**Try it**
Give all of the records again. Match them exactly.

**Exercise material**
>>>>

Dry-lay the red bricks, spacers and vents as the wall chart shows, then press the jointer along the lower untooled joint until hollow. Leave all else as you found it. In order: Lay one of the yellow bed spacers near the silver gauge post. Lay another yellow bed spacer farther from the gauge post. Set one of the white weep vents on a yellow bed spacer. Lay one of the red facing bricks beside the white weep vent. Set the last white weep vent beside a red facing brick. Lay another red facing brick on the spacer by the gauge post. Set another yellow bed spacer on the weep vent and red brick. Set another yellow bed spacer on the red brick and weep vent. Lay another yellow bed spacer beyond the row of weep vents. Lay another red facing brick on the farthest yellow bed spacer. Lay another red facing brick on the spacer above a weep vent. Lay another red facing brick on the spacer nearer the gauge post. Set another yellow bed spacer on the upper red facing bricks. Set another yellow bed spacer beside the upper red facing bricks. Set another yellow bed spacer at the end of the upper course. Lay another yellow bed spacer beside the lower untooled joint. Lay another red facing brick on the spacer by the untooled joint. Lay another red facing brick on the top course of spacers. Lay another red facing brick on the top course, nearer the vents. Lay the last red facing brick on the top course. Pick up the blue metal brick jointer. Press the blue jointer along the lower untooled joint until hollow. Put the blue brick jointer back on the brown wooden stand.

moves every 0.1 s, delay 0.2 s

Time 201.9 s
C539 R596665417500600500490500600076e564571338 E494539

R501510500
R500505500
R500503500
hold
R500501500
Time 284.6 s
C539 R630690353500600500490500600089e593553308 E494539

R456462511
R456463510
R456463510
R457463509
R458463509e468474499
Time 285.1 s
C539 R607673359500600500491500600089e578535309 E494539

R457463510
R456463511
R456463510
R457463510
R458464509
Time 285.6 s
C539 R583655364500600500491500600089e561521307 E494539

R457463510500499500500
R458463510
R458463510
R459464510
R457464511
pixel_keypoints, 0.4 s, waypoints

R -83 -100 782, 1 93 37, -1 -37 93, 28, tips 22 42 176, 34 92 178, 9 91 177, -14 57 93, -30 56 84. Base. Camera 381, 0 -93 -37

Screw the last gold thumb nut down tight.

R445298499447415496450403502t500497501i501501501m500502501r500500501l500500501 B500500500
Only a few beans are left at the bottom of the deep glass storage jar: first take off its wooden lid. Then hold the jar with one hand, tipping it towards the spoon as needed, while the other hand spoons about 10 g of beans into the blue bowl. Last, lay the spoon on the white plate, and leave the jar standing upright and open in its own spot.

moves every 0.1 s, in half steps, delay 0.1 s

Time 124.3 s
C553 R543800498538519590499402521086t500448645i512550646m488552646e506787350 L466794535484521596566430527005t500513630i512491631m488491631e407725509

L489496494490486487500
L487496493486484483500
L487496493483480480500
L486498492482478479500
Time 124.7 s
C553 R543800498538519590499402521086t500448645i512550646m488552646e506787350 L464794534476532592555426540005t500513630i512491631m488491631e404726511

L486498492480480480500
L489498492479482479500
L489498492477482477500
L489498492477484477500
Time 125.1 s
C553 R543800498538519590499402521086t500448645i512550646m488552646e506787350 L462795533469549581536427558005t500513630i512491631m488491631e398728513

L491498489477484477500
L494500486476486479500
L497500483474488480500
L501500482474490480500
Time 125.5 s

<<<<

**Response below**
Dry-lay the red bricks, spacers and vents as the wall chart shows, then press the jointer along the lower untooled joint until hollow. Leave all else as you found it. In order: Lay one of the yellow bed spacers near the silver gauge post. Lay another yellow bed spacer farther from the gauge post. Set one of the white weep vents on a yellow bed spacer. Lay one of the red facing bricks beside the white weep vent. Set the last white weep vent beside a red facing brick. Lay another red facing brick on the spacer by the gauge post. Set another yellow bed spacer on the weep vent and red brick. Set another yellow bed spacer on the red brick and weep vent. Lay another yellow bed spacer beyond the row of weep vents. Lay another red facing brick on the farthest yellow bed spacer. Lay another red facing brick on the spacer above a weep vent. Lay another red facing brick on the spacer nearer the gauge post. Set another yellow bed spacer on the upper red facing bricks. Set another yellow bed spacer beside the upper red facing bricks. Set another yellow bed spacer at the end of the upper course. Lay another yellow bed spacer beside the lower untooled joint. Lay another red facing brick on the spacer by the untooled joint. Lay another red facing brick on the top course of spacers. Lay another red facing brick on the top course, nearer the vents. Lay the last red facing brick on the top course. Pick up the blue metal brick jointer. Press the blue jointer along the lower untooled joint until hollow. Put the blue brick jointer back on the brown wooden stand.

moves every 0.1 s, delay 0.2 s

Time 201.9 s
C539 R596665417500600500490500600076e564571338 E494539

R501510500
R500505500
R500503500
hold
R500501500
Time 284.6 s
C539 R630690353500600500490500600089e593553308 E494539

R456462511
R456463510
R456463510
R457463509
R458463509e468474499
Time 285.1 s
C539 R607673359500600500491500600089e578535309 E494539

R457463510
R456463511
R456463510
R457463510
R458464509
Time 285.6 s
C539 R583655364500600500491500600089e561521307 E494539

R457463510500499500500
R458463510
R458463510
R459464510
R457464511
pixel_keypoints, 0.4 s, waypoints

R -83 -100 782, 1 93 37, -1 -37 93, 28, tips 22 42 176, 34 92 178, 9 91 177, -14 57 93, -30 56 84. Base. Camera 381, 0 -93 -37

Screw the last gold thumb nut down tight.

R445298499447415496450403502t500497501i501501501m500502501r500500501l500500501 B500500500
Only a few beans are left at the bottom of the deep glass storage jar: first take off its wooden lid. Then hold the jar with one hand, tipping it towards the spoon as needed, while the other hand spoons about 10 g of beans into the blue bowl. Last, lay the spoon on the white plate, and leave the jar standing upright and open in its own spot.

moves every 0.1 s, in half steps, delay 0.1 s

Time 124.3 s
C553 R543800498538519590499402521086t500448645i512550646m488552646e506787350 L466794535484521596566430527005t500513630i512491631m488491631e407725509

L489496494490486487500
L487496493486484483500
L487496493483480480500
L486498492482478479500
Time 124.7 s
C553 R543800498538519590499402521086t500448645i512550646m488552646e506787350 L464794534476532592555426540005t500513630i512491631m488491631e404726511

L486498492480480480500
L489498492479482479500
L489498492477482477500
L489498492477484477500
Time 125.1 s
C553 R543800498538519590499402521086t500448645i512550646m488552646e506787350 L462795533469549581536427558005t500513630i512491631m488491631e398728513

L491498489477484477500
L494500486476486479500
L497500483474488480500
L501500482474490480500
Time 125.5 s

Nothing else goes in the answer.